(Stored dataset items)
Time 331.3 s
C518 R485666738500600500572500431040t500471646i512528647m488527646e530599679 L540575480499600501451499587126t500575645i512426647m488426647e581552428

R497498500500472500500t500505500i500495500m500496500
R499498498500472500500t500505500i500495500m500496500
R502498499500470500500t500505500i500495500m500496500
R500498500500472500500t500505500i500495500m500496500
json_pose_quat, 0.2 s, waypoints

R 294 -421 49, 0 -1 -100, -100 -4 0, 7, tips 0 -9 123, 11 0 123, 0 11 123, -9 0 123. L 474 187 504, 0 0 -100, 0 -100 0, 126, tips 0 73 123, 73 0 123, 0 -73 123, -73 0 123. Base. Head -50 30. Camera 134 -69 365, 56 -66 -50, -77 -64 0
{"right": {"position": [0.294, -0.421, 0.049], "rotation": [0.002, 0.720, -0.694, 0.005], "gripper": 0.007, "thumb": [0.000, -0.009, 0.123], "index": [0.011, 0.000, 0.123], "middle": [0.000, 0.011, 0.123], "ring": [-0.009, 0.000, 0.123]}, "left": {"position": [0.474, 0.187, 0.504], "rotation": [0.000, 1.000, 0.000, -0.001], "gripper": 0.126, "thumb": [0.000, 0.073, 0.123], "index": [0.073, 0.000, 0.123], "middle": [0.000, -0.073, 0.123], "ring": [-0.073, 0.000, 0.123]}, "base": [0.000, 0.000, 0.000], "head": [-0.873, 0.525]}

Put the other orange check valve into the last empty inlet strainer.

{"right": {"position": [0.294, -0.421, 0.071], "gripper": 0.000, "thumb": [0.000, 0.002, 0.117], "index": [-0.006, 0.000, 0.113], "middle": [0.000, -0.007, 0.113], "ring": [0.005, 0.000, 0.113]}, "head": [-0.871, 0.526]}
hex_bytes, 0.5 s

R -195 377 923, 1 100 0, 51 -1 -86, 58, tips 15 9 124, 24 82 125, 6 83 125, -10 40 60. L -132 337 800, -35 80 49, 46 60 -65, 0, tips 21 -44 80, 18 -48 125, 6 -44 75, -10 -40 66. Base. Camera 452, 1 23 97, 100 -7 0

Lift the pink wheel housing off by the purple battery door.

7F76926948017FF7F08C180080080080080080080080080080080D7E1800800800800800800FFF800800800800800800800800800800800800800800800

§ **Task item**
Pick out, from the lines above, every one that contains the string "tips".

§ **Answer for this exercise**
R 294 -421 49, 0 -1 -100, -100 -4 0, 7, tips 0 -9 123, 11 0 123, 0 11 123, -9 0 123. L 474 187 504, 0 0 -100, 0 -100 0, 126, tips 0 73 123, 73 0 123, 0 -73 123, -73 0 123. Base. Head -50 30. Camera 134 -69 365, 56 -66 -50, -77 -64 0
R -195 377 923, 1 100 0, 51 -1 -86, 58, tips 15 9 124, 24 82 125, 6 83 125, -10 40 60. L -132 337 800, -35 80 49, 46 60 -65, 0, tips 21 -44 80, 18 -48 125, 6 -44 75, -10 -40 66. Base. Camera 452, 1 23 97, 100 -7 0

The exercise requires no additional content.